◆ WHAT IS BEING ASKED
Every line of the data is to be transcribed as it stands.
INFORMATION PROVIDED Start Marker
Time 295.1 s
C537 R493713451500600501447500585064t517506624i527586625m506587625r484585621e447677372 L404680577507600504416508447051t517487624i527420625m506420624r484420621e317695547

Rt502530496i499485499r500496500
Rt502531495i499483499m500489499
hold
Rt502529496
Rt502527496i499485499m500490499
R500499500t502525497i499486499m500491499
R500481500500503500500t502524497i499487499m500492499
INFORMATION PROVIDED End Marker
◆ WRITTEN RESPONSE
Time 295.1 s
C537 R493713451500600501447500585064t517506624i527586625m506587625r484585621e447677372 L404680577507600504416508447051t517487624i527420625m506420624r484420621e317695547

Rt502530496i499485499r500496500
Rt502531495i499483499m500489499
hold
Rt502529496
Rt502527496i499485499m500490499
R500499500t502525497i499486499m500491499
R500481500500503500500t502524497i499487499m500492499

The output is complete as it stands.